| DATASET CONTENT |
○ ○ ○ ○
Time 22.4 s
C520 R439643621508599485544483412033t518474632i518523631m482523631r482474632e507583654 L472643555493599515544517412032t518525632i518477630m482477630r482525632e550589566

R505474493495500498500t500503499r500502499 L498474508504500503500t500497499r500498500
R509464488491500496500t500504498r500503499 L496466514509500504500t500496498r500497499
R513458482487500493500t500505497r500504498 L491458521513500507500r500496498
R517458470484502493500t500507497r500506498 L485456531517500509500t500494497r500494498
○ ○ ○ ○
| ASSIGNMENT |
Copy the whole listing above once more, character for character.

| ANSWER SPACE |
Time 22.4 s
C520 R439643621508599485544483412033t518474632i518523631m482523631r482474632e507583654 L472643555493599515544517412032t518525632i518477630m482477630r482525632e550589566

R505474493495500498500t500503499r500502499 L498474508504500503500t500497499r500498500
R509464488491500496500t500504498r500503499 L496466514509500504500t500496498r500497499
R513458482487500493500t500505497r500504498 L491458521513500507500r500496498
R517458470484502493500t500507497r500506498 L485456531517500509500t500494497r500494498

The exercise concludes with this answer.